Людвиг Берберян назвал картину в честь одной из песен, обработанных Комитасом — «Сердце мое». Комитас играет на невидимом дудуке, будто пытается набрать услышанную мелодию. За ним символические изображения тех, кого он обессмертил в своих произведениях, — это крестьяне, чьи песни он сделал культурным достоянием.

Картина Людвига Берберяна, Национальная галерея Армении

Символические сюжеты с Комитасом появились именно в шестидесятые. Это и картина «Цахкапсак» Генри Сиравяна, на которой Комитас наблюдает за праздником вместе с Туманяном, и сюжет с чашей Корьюна Никогосяна. Еще сильнее развивается такая тенденция в семидесятые. От смелых композиционных решений, как у Вагаршака Арамяна, до обманчиво простого решения Арама Давтяна.

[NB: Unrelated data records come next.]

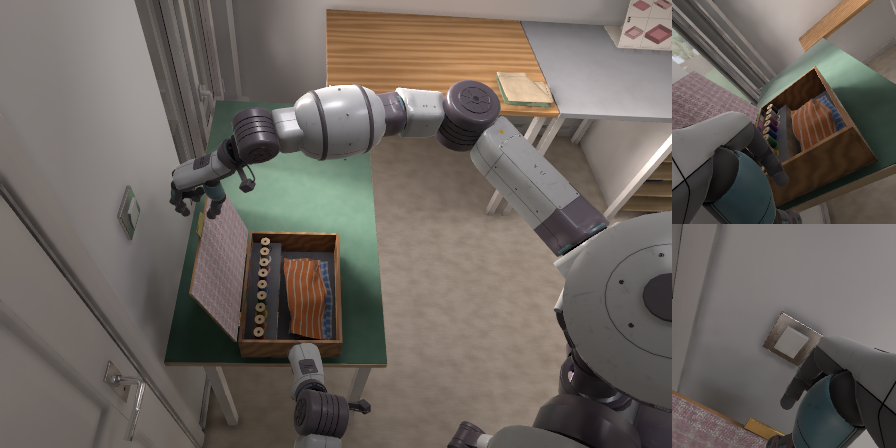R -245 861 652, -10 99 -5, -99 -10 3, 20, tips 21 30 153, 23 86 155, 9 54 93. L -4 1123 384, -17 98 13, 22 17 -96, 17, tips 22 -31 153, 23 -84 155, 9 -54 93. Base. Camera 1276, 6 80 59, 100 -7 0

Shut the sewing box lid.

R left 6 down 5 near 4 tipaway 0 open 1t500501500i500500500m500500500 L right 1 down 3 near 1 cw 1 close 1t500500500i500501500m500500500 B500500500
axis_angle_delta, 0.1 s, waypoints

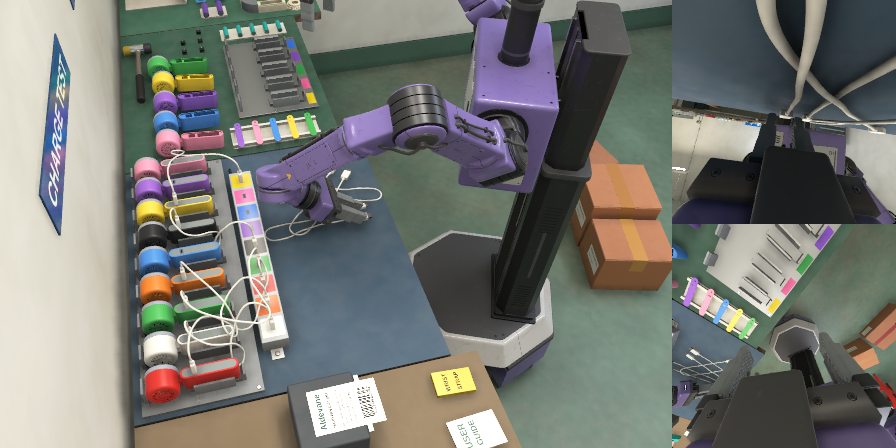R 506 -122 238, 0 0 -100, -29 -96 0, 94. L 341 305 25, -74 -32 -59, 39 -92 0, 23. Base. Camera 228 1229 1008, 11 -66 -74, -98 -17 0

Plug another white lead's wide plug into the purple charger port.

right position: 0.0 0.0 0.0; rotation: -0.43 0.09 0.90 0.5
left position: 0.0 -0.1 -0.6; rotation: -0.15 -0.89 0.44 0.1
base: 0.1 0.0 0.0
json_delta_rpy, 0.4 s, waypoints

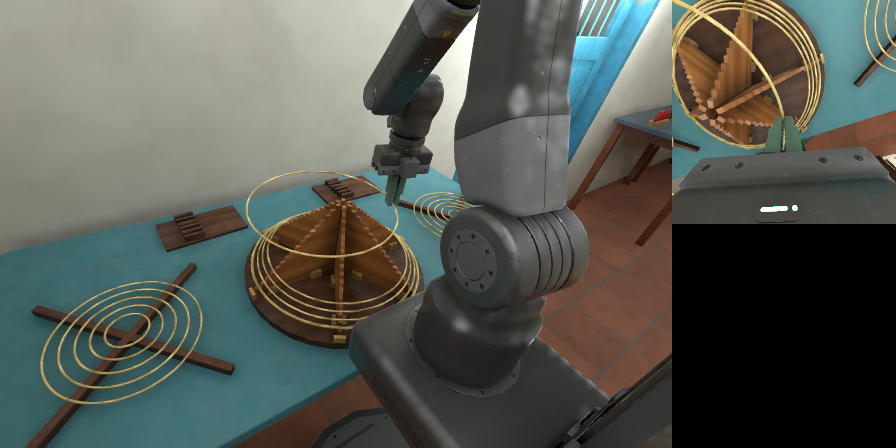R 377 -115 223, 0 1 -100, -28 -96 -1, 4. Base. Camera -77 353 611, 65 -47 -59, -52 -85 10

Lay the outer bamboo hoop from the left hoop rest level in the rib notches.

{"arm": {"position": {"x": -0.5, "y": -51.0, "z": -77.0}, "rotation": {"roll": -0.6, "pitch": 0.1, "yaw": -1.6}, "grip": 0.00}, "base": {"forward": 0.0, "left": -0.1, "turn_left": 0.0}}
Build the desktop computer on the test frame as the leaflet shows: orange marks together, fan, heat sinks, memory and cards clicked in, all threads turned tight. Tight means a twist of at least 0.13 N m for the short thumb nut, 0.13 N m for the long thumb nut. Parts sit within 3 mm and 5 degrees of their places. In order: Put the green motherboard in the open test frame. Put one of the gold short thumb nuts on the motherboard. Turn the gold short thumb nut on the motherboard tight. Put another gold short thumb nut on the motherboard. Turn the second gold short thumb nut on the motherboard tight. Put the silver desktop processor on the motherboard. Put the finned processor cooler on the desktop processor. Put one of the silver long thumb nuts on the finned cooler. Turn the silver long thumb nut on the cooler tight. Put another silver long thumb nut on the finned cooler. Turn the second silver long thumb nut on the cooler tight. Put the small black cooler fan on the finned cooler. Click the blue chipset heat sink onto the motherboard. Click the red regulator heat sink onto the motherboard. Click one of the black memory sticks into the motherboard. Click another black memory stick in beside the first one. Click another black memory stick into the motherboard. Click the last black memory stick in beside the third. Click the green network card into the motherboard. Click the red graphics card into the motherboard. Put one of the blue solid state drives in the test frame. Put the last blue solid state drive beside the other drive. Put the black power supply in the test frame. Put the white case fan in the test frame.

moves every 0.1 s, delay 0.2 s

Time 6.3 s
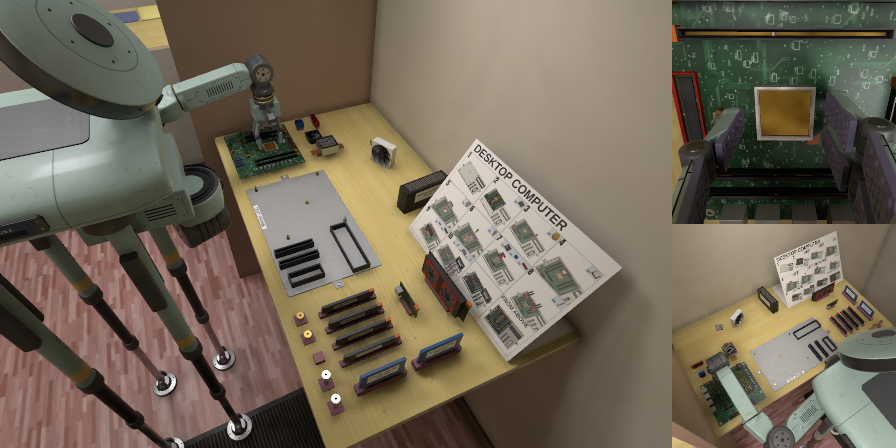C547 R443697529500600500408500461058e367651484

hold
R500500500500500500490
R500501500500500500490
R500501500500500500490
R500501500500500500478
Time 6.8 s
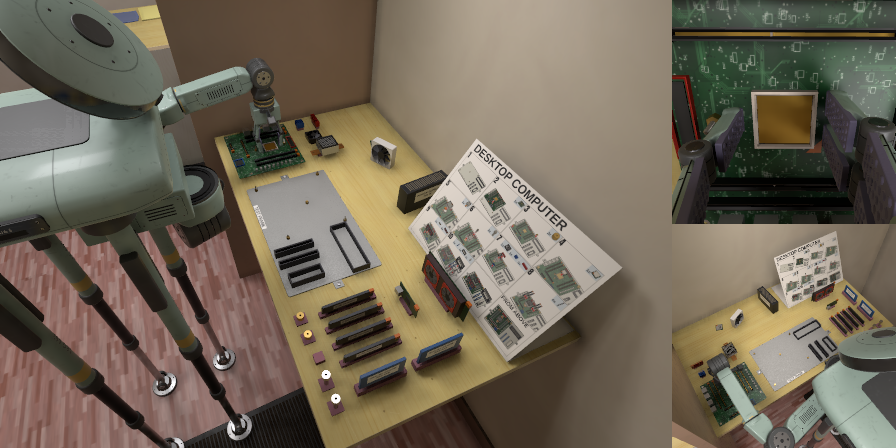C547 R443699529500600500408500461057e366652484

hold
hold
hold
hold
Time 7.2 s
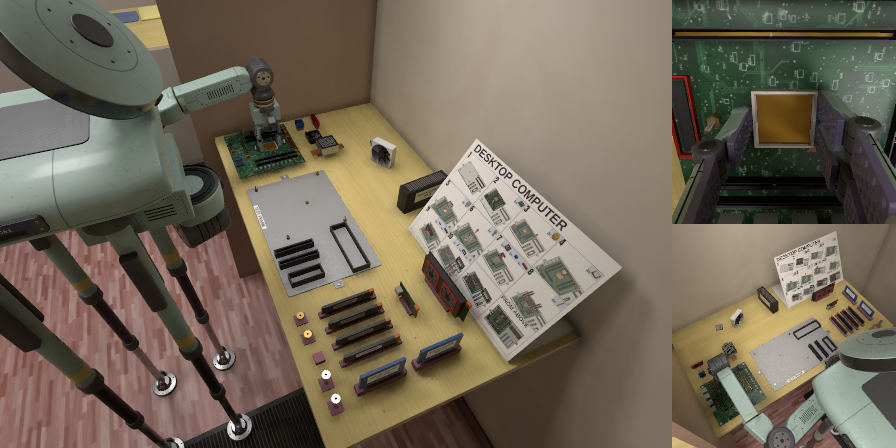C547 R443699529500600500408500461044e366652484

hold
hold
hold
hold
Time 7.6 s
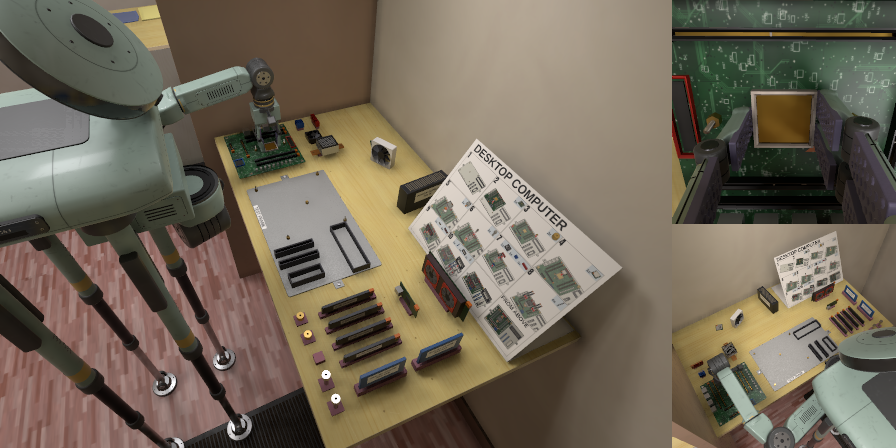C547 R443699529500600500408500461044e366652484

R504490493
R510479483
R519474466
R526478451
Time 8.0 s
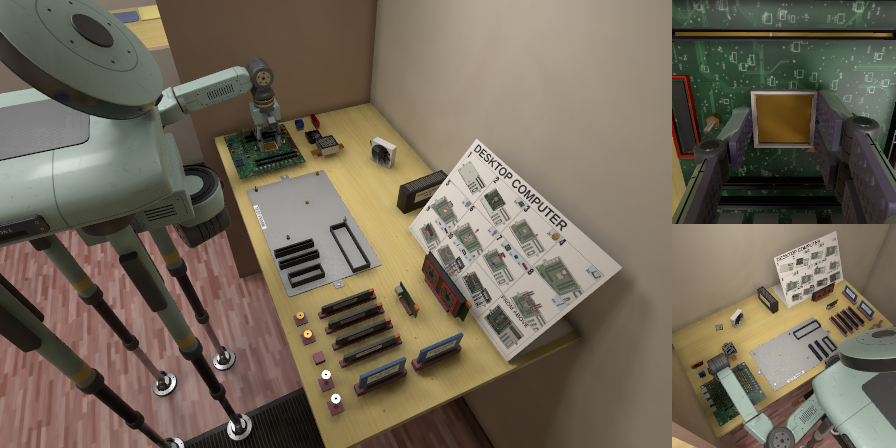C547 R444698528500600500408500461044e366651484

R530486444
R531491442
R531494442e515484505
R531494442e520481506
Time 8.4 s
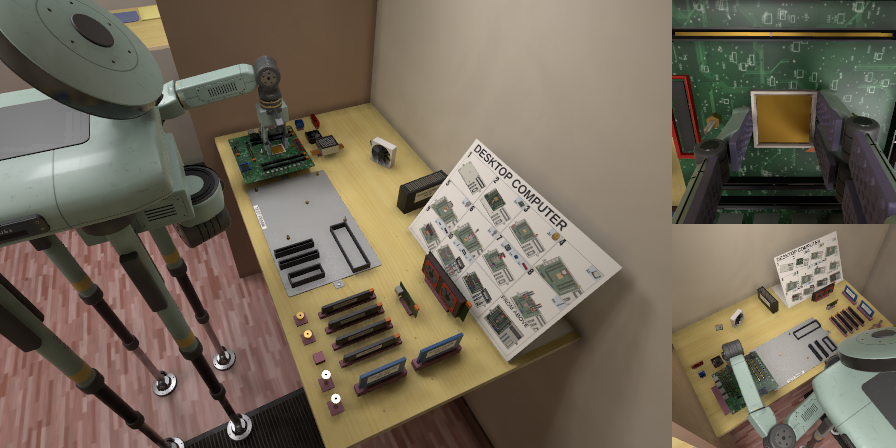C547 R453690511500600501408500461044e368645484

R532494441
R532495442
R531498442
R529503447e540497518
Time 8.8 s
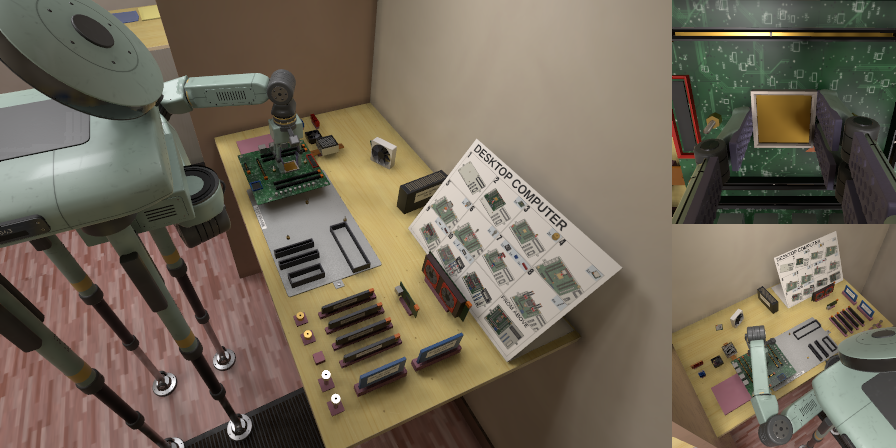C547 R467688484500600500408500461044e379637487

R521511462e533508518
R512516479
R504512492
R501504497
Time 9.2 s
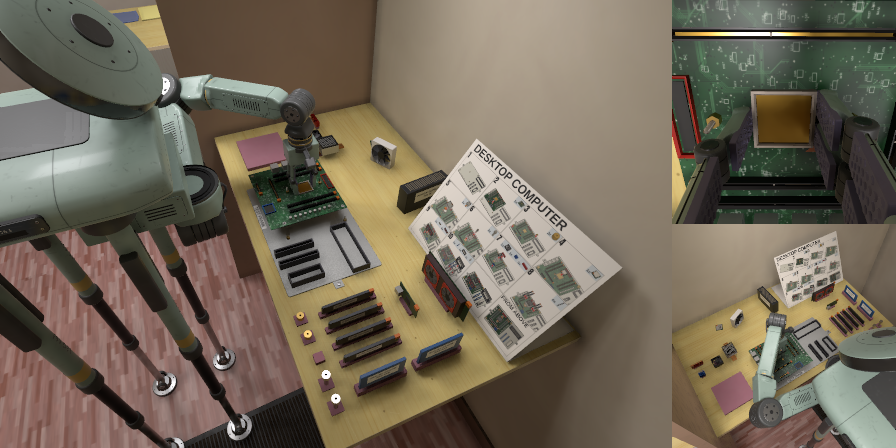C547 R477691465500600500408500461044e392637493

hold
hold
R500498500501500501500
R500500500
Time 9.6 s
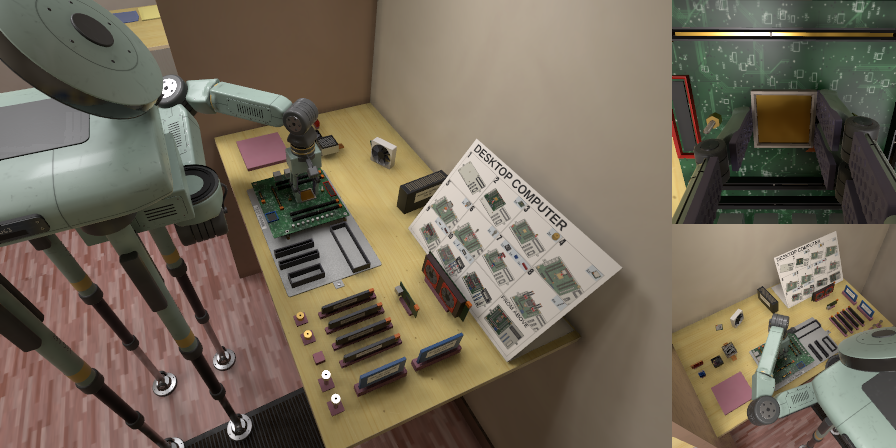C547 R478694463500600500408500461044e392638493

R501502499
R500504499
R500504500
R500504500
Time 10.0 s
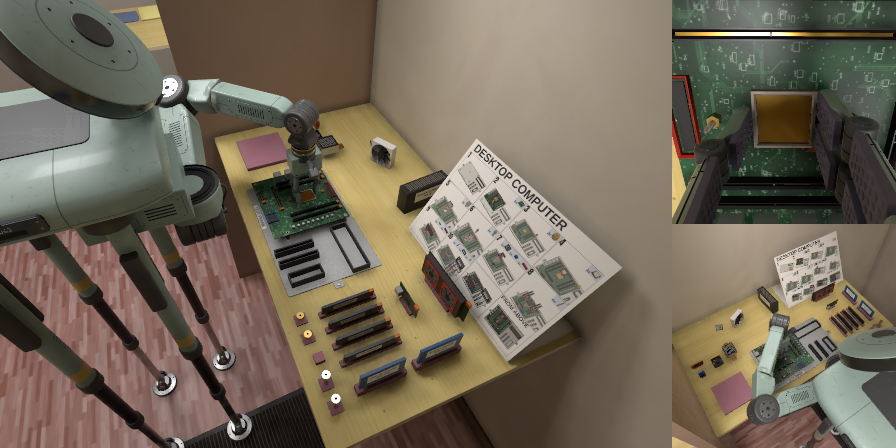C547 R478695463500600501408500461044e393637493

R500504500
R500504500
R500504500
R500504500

«Цахкапсак» Генри Сиравяна, Национальная галерея Армении

У Арамяна Комитас находится в темной комнате, он смотрит на себя в зеркало. За распахнутым окном — солнечный день. Три длинных шеста во дворе. Какая-то женщина чудом висит в воздухе за окном и тоже смотрит на себя в зеркало. Но окно разбито, и нам становится очевидно, что эта женщина — сама Смерть, или отвернувшаяся от композитора судьба. Картина написана в семидесятые, и нам понятно, что если бы художник взялся за нее позже, то три столба имели бы поперечные перекладины — это сама Голгофа, мучения Комитаса.

Гравюра Вагаршака Арамяна

Арам Давтян. «Аравот Лусо», Национальная галерея Армении

Совсем по-иному раскрывает нам образ Арам Давтян. Картина называется «Аравот Лусо» («Утро светлое»), так же по названию одного из произведений композитора. Фигура Комитаса возвышается над горами. От него исходит сияние: он и есть само утро, новое слово армянской музыки.

Религиозный мотив, завуалированный, не всегда очевидный современнику стал присущ искусству того периода в целом, но в случае с Комитасом звучал особенно часто. Вот и «Крунк» Гарника Смбатяна — это распятие и воскрешение Комитаса.

А в гравюрах Ваграма Хачикяна нет ни одной лишней, случайной детали. На одной из них Комитас изображен на фоне восходящего за Араратом солнца и стаи журавлей, летящих над пахарем. Это — аллегории наиболее знаменитых произведений: «Аравот Лусо», «Крунк» и «Оровель». На второй гравюре — одиночество Комитаса, который возвышается над пейзажем, стоя под бескрайним небом, с которого ему светит одна-единственная, но сияющая с большой высоты звезда.

В девяностые образов Комитаса стало заметно меньше. Впрочем, не исключено, что просто не все из них известны. В те непростые времена художникам чаще приходилось менять профессию. Лирический диптих Гераса показывает нам Комитаса за работой. Образ получился эмоциональным и немного грустным, с тревожно приглушенной палитрой. В рисунке Аветика Акобяна портрет схематичен, тем не менее, никто не станет даже сомневаться, что перед нами именно Комитас.

Портретов Комитаса создано великое множество, охватить их все просто невозможно, даже если говорить лишь о самых лучших. Мы не рассмотрели скульптурные изображения композитора, о которых поговорим отдельно.